Yahoo! (YHOO) operates as a digital media company that is responsible for delivering personalized digital content and experiences. It has been given a Neutral rating by J.P. Morgan despite challenges faced by its core business. The company has strong exposure to the Chinese market with its stake in Alibaba. According to J.P. Morgan, it has the potential to increase its margin, but its valuation still remains low. Investors are recommended to watch for the monetization of the Yahoo! Japan stake through tracker or spin, increased buybacks in shares, and a potential return to revenue growth. Shares of Yahoo! are currently trading at $15.6 per share, and are expected to reach a price target of $17 by the end of 2012. Dan Loeb made a huge bet on Yahoo during the third quarter.

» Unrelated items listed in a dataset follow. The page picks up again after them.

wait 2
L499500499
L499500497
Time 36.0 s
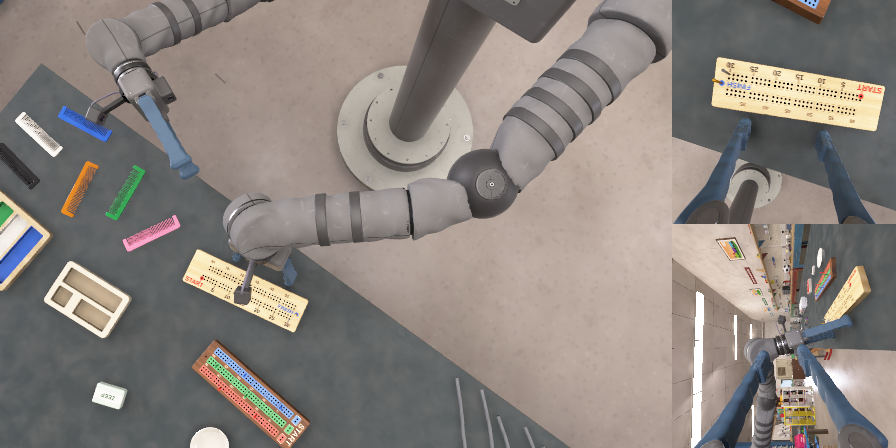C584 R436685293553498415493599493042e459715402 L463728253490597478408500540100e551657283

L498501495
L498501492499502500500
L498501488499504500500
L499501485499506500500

eBay (EBAY) provides an online marketplace for the sale of goods and services along with other online commerce, platform, and online payment solutions. It has been given a Neutral rating by J.P. Morgan. The strong growth of PayPal and the traction in the Marketplace turnaround are incrementally positive for shares of eBay. J.P. Morgan believes that the company is innovative in terms of mCommerce, mobile payments, and online/offline shopping convergence. The acquisition of GSI Commerce (GSIC) will lead to a greater access to merchants, and more control over the entire customer experience. Shares of the company are currently trading at $31, and are expected to reach a price target of $37 per share by the end of 2012. Eric Mindich doubled his stake in EBAY during the third quarter.

Netflix (NFLX) is a provider of subscription-based internet services for television shows and movies. It has been given a Neutral rating by J.P. Morgan. Netflix is expected to double its domestic streaming content, while the value proposition to its streaming-only subscribers remains unchanged. Start-up costs in Latin America and the U.K. are expected to be higher than anticipated, resulting in lowered profitability for Netflix in the early quarters of 2012. Shares of the company are currently trading at $97.7 per share and are expected to reach a price target of $67.

Groupon (GRPN) operates as an e-commerce marketplace which connects merchants to consumers by offering discounts. It has been given a Neutral rating by J.P. Morgan. Subscriber growth is expected to slow down in the coming future, with Google and Amazon investing in the local deal space. Investors are advised to watch for penetration of new categories such as Groupon Gateways and Groupon Now. Shares of Groupon are currently trading at $19.4 and are expected to reach a price target of $24 per share.

Bankrate (RATE) owns and operates an internet-based consumer banking and personal finance network. It has been given a Neutral rating by J.P. Morgan. The company is in a good position to benefit from secular and cyclical growth of the online financial services advertising. Its rich content and information attracts clients and J.P. Morgan also believes that the company is more diversified through its acquisitions in insurance and credit cards. On the other hand, Bankrate has significant exposure to the macro environment. Shares of the company are currently trading around $23 per share and are expected to remain at the same level by the end of 2012.

QuinStreet (QNST) operates as a vertical marketing and media online company. It has been given a Neutral rating by J.P. Morgan despite expectations of a healthy longer term growth. QuinStreet is expected to face problems with visibility, and challenges in the Education and Financial Services segments. The company has an opportunity to expand internationally. Investors are advised to watch for competitive pressures and pricing trends in the auto-insurance space. Shares of QuinStreet are currently trading at $10 per share and are expected to reach a price target of $13 by the end of 2012. Jim Simons' Renaissance Technologies is among QNST investors.